ModelData

class aws_cdk.aws_sagemaker_alpha.ModelData

Bases: object

(experimental) Model data represents the source of model artifacts, which will ultimately be loaded from an S3 location.

Stability:

experimental

ExampleMetadata:

infused

Example:

import aws_cdk.aws_sagemaker_alpha as sagemaker
import path as path


image = sagemaker.ContainerImage.from_asset(path.join("path", "to", "Dockerfile", "directory"))
model_data = sagemaker.ModelData.from_asset(path.join("path", "to", "artifact", "file.tar.gz"))

model = sagemaker.Model(self, "PrimaryContainerModel",
    containers=[sagemaker.ContainerDefinition(
        image=image,
        model_data=model_data
    )
    ]
)
Stability:

experimental

Methods

abstract bind(scope, model)

(experimental) This method is invoked by the SageMaker Model construct when it needs to resolve the model data to a URI.

Parameters:
  • scope (Construct) – The scope within which the model data is resolved.

  • model (IModel) – The Model construct performing the URI resolution.

Stability:

experimental

Return type:

ModelDataConfig

Static Methods

classmethod from_asset(path, *, deploy_time=None, readers=None, asset_hash=None, asset_hash_type=None, bundling=None, exclude=None, follow_symlinks=None, ignore_mode=None)

(experimental) Constructs model data that will be uploaded to S3 as part of the CDK app deployment.

Parameters:
  • path (str) – The local path to a model artifact file as a gzipped tar file.

  • deploy_time (Optional[bool]) – Whether or not the asset needs to exist beyond deployment time; i.e. are copied over to a different location and not needed afterwards. Setting this property to true has an impact on the lifecycle of the asset, because we will assume that it is safe to delete after the CloudFormation deployment succeeds. For example, Lambda Function assets are copied over to Lambda during deployment. Therefore, it is not necessary to store the asset in S3, so we consider those deployTime assets. Default: false

  • readers (Optional[Sequence[IGrantable]]) – A list of principals that should be able to read this asset from S3. You can use asset.grantRead(principal) to grant read permissions later.

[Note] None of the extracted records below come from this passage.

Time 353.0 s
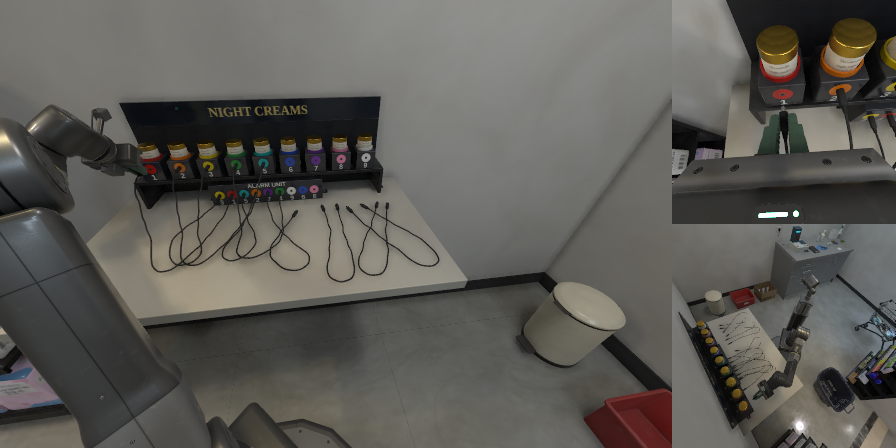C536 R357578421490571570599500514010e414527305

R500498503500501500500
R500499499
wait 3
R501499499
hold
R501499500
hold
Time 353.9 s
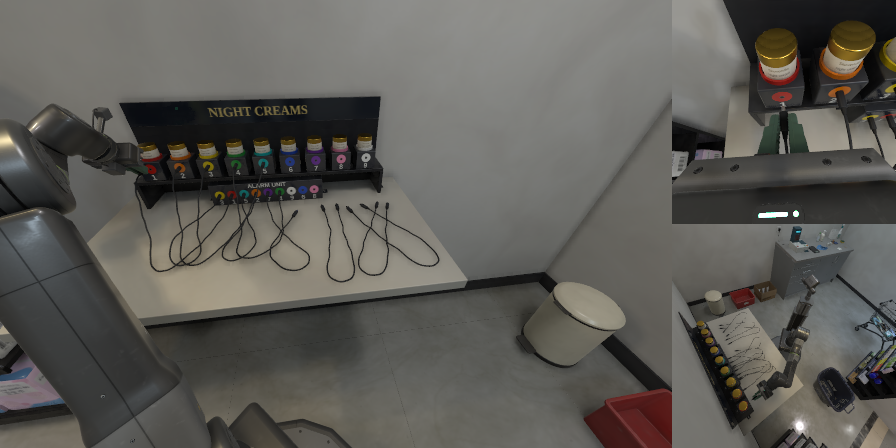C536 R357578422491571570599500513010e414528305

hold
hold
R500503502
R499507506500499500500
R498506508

Default: - No principals that can read file asset.

  • asset_hash (Optional[str]) – Specify a custom hash for this asset. If assetHashType is set it must be set to AssetHashType.CUSTOM. For consistency, this custom hash will be SHA256 hashed and encoded as hex. The resulting hash will be the asset hash. NOTE: the hash is used in order to identify a specific revision of the asset, and used for optimizing and caching deployment activities related to this asset such as packaging, uploading to Amazon S3, etc. If you chose to customize the hash, you will need to make sure it is updated every time the asset changes, or otherwise it is possible that some deployments will not be invalidated. Default: - based on assetHashType

  • asset_hash_type (Optional[AssetHashType]) – Specifies the type of hash to calculate for this asset. If assetHash is configured, this option must be undefined or AssetHashType.CUSTOM. Default: - the default is AssetHashType.SOURCE, but if assetHash is explicitly specified this value defaults to AssetHashType.CUSTOM.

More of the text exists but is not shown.